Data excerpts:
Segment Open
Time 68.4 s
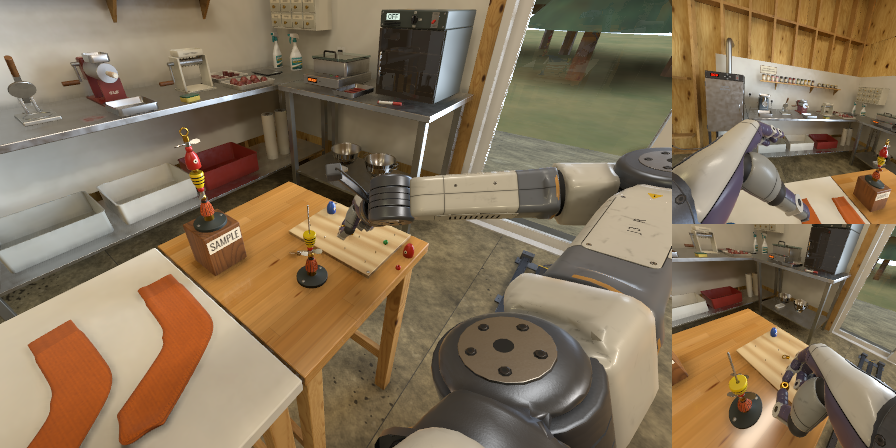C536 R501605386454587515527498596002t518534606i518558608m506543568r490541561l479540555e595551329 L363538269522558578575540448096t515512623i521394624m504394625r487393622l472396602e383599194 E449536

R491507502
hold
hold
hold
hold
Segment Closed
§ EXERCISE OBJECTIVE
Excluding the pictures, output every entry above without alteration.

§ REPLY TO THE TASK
Time 68.4 s
C536 R501605386454587515527498596002t518534606i518558608m506543568r490541561l479540555e595551329 L363538269522558578575540448096t515512623i521394624m504394625r487393622l472396602e383599194 E449536

R491507502
hold
hold
hold
hold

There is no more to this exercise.